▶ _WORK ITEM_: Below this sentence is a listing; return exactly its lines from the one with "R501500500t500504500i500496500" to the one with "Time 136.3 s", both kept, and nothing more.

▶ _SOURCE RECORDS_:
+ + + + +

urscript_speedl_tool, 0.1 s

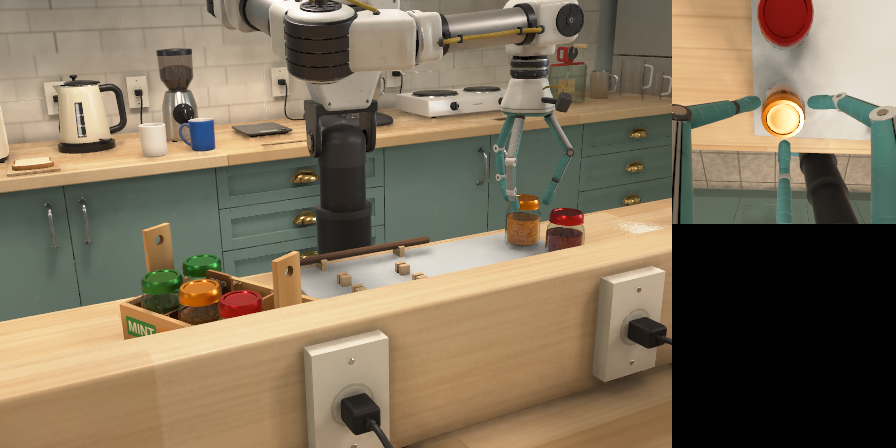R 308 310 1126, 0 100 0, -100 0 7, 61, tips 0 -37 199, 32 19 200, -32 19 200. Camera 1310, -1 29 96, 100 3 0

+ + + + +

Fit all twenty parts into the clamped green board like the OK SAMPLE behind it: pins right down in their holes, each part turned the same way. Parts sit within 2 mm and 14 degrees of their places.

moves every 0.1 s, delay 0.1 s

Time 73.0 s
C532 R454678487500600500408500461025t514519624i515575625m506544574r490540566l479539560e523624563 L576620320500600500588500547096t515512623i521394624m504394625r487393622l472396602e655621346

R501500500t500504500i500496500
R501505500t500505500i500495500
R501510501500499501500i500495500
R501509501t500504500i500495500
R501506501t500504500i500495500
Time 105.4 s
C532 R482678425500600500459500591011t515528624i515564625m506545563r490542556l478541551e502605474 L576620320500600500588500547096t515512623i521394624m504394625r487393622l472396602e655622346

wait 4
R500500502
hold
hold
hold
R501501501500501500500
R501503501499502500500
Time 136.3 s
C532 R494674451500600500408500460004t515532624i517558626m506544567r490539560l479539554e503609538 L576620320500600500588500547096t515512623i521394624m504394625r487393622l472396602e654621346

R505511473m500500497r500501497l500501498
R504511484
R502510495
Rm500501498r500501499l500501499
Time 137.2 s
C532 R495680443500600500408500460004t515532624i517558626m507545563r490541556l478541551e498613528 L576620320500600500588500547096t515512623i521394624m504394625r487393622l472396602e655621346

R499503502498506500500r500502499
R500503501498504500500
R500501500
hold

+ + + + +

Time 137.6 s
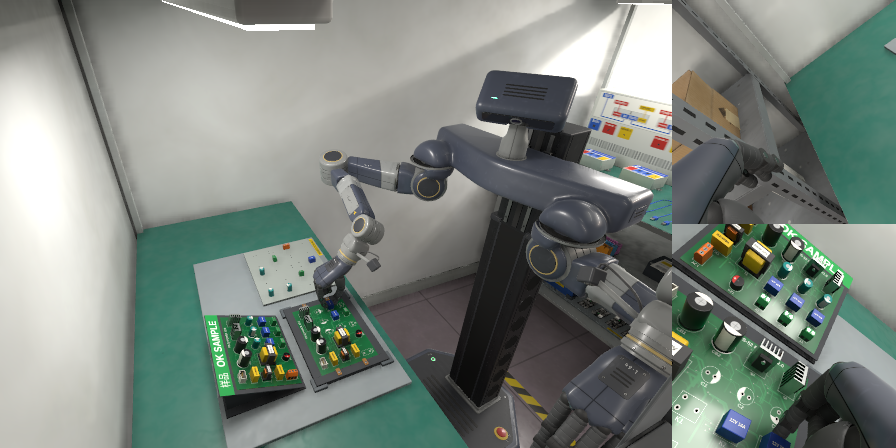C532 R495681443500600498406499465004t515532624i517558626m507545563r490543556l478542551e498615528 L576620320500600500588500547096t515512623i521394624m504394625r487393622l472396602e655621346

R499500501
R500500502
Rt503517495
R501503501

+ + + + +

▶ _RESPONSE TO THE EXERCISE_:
R501500500t500504500i500496500
R501505500t500505500i500495500
R501510501500499501500i500495500
R501509501t500504500i500495500
R501506501t500504500i500495500
Time 105.4 s
C532 R482678425500600500459500591011t515528624i515564625m506545563r490542556l478541551e502605474 L576620320500600500588500547096t515512623i521394624m504394625r487393622l472396602e655622346

wait 4
R500500502
hold
hold
hold
R501501501500501500500
R501503501499502500500
Time 136.3 s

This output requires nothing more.